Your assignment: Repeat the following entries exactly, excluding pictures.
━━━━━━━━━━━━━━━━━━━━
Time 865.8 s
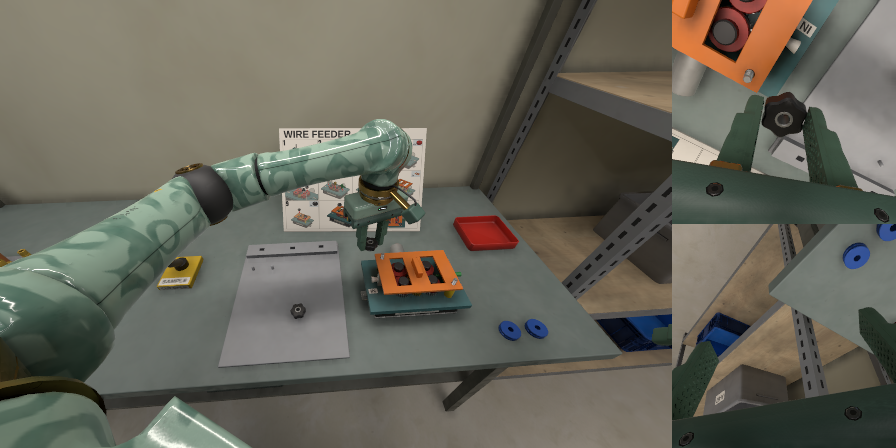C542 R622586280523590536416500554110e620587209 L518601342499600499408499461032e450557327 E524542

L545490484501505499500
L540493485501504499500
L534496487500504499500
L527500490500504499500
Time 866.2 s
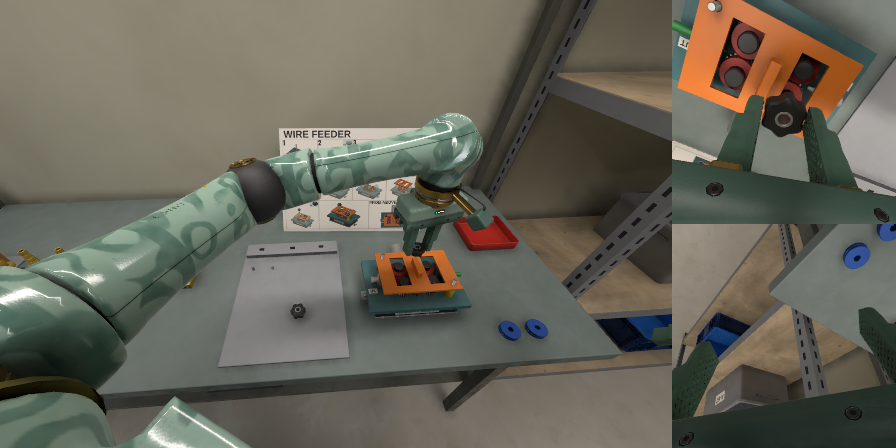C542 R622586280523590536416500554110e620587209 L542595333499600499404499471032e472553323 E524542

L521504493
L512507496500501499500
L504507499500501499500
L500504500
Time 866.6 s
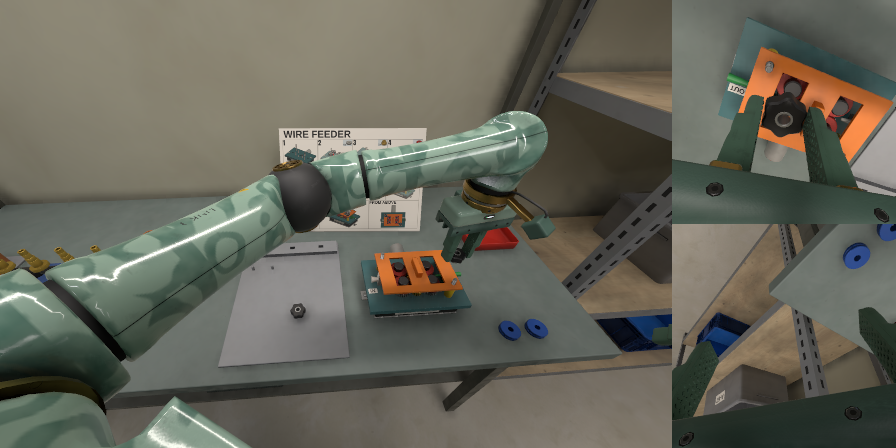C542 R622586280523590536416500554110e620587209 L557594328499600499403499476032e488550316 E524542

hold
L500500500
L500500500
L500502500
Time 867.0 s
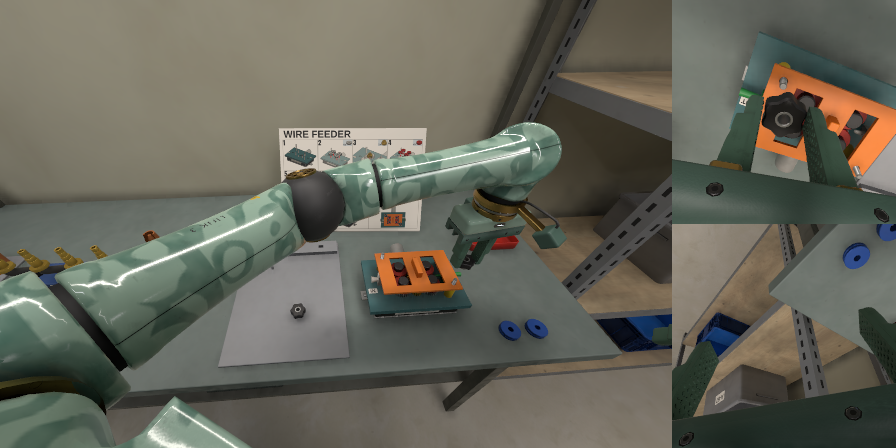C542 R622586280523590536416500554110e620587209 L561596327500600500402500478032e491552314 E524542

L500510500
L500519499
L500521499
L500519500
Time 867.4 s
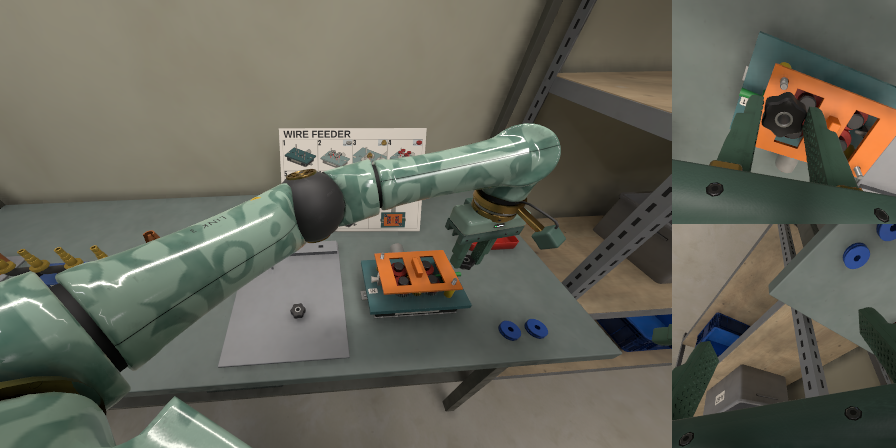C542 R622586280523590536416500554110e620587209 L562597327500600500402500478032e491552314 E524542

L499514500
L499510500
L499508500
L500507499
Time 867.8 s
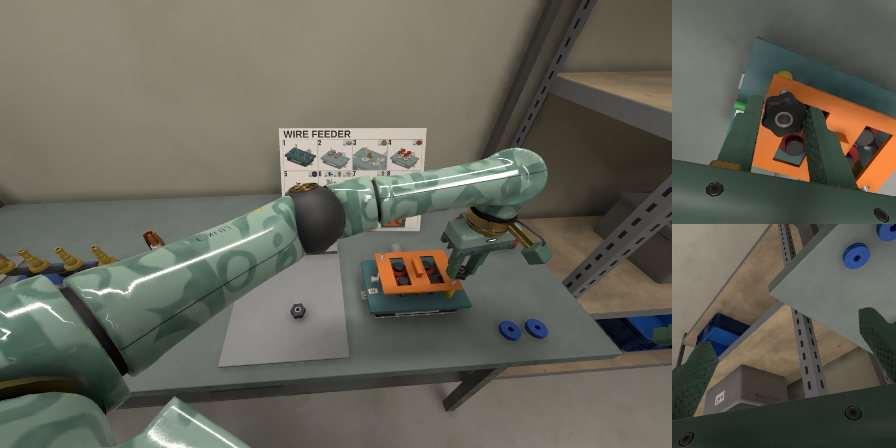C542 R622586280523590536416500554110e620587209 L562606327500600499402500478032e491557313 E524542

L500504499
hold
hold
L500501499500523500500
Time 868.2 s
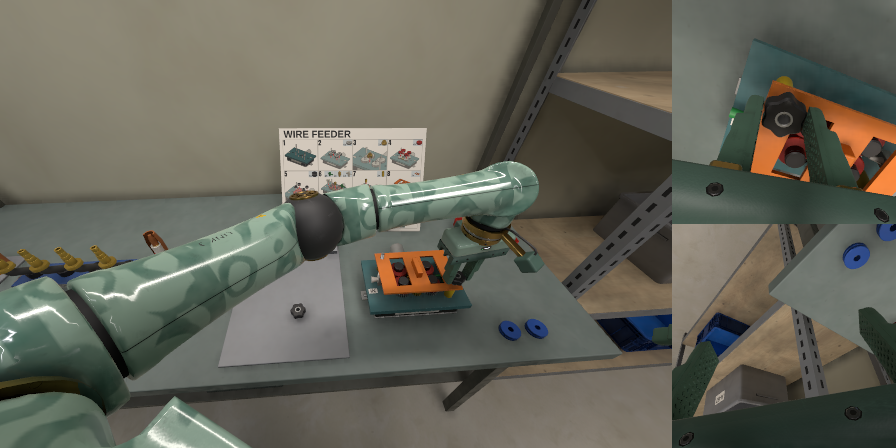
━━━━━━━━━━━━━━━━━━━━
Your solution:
Time 865.8 s
C542 R622586280523590536416500554110e620587209 L518601342499600499408499461032e450557327 E524542

L545490484501505499500
L540493485501504499500
L534496487500504499500
L527500490500504499500
Time 866.2 s
C542 R622586280523590536416500554110e620587209 L542595333499600499404499471032e472553323 E524542

L521504493
L512507496500501499500
L504507499500501499500
L500504500
Time 866.6 s
C542 R622586280523590536416500554110e620587209 L557594328499600499403499476032e488550316 E524542

hold
L500500500
L500500500
L500502500
Time 867.0 s
C542 R622586280523590536416500554110e620587209 L561596327500600500402500478032e491552314 E524542

L500510500
L500519499
L500521499
L500519500
Time 867.4 s
C542 R622586280523590536416500554110e620587209 L562597327500600500402500478032e491552314 E524542

L499514500
L499510500
L499508500
L500507499
Time 867.8 s
C542 R622586280523590536416500554110e620587209 L562606327500600499402500478032e491557313 E524542

L500504499
hold
hold
L500501499500523500500
Time 868.2 s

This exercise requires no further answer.